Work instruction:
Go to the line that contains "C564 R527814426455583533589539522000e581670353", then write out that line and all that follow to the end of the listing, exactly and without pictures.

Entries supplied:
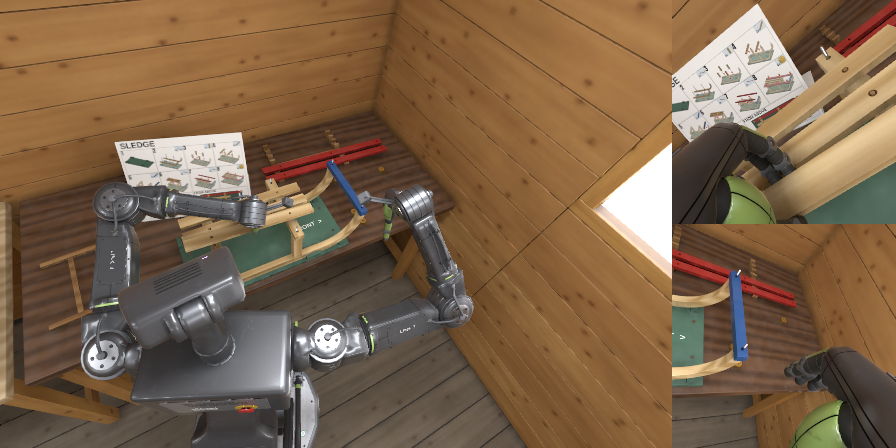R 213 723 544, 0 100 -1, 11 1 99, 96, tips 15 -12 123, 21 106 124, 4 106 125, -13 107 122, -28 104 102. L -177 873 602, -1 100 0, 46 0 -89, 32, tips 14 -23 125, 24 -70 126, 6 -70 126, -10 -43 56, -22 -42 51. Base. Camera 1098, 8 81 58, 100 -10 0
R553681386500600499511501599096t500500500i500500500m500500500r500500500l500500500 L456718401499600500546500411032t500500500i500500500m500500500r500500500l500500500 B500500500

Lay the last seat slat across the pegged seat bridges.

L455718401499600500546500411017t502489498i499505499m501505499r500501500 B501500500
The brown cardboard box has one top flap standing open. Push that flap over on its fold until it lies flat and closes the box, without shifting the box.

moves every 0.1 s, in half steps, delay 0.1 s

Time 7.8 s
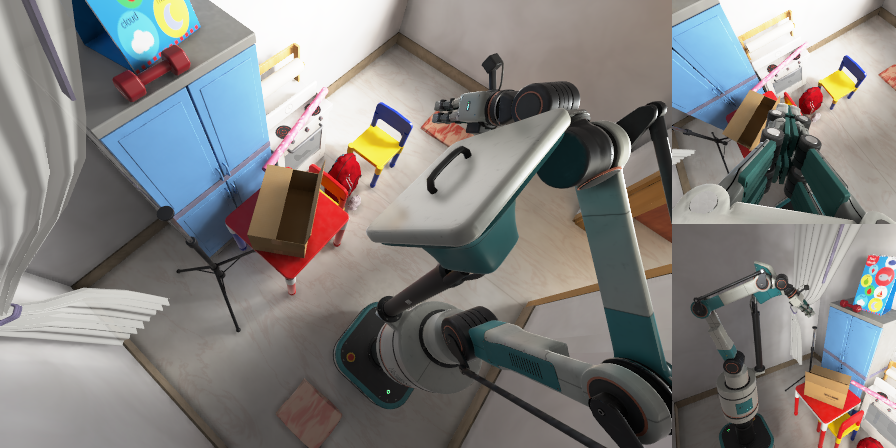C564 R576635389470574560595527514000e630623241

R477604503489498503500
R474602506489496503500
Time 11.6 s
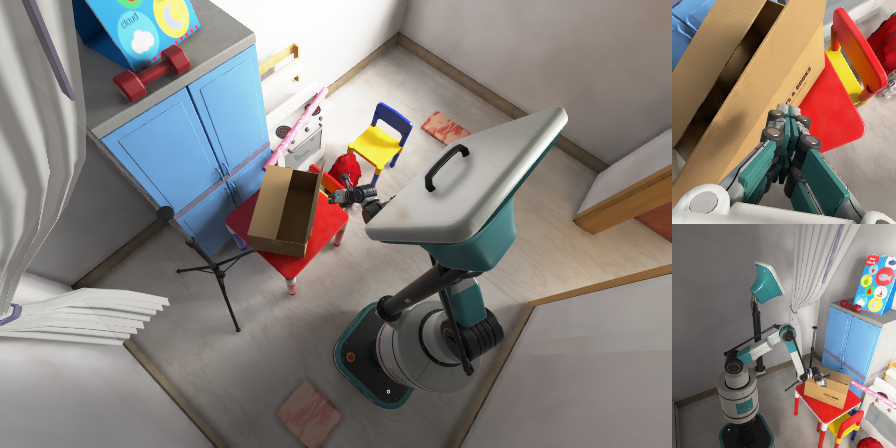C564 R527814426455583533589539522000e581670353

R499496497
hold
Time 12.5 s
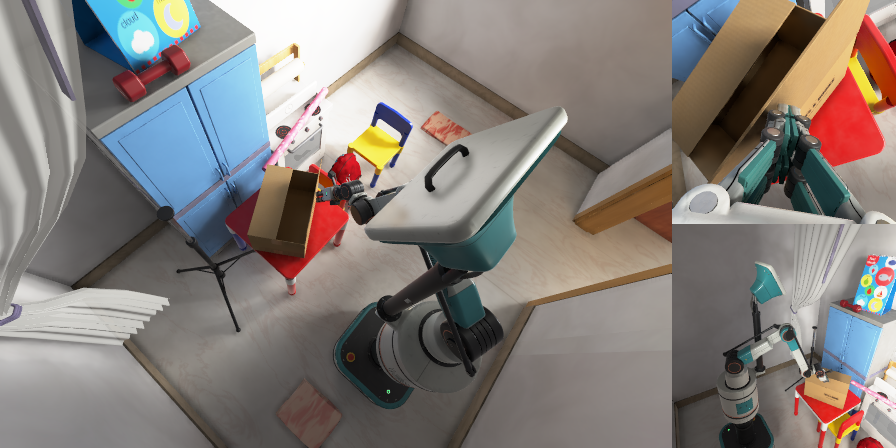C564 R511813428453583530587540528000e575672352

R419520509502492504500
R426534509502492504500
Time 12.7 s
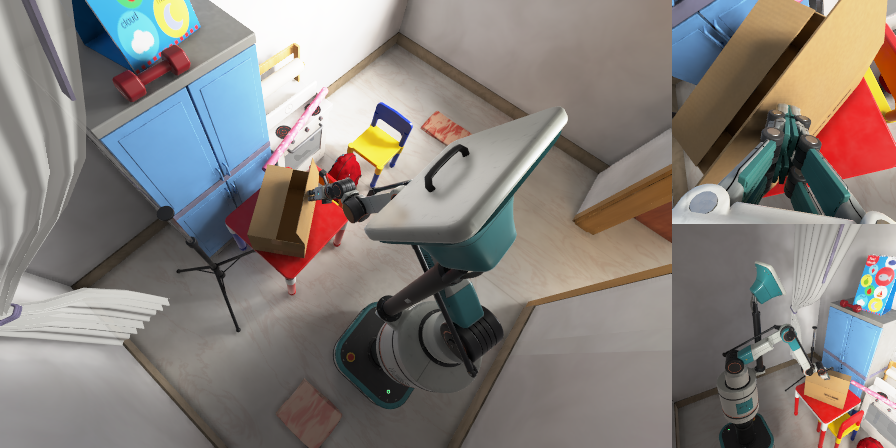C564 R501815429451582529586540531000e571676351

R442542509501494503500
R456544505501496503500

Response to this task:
C564 R527814426455583533589539522000e581670353

R499496497
hold
Time 12.5 s
C564 R511813428453583530587540528000e575672352

R419520509502492504500
R426534509502492504500
Time 12.7 s
C564 R501815429451582529586540531000e571676351

R442542509501494503500
R456544505501496503500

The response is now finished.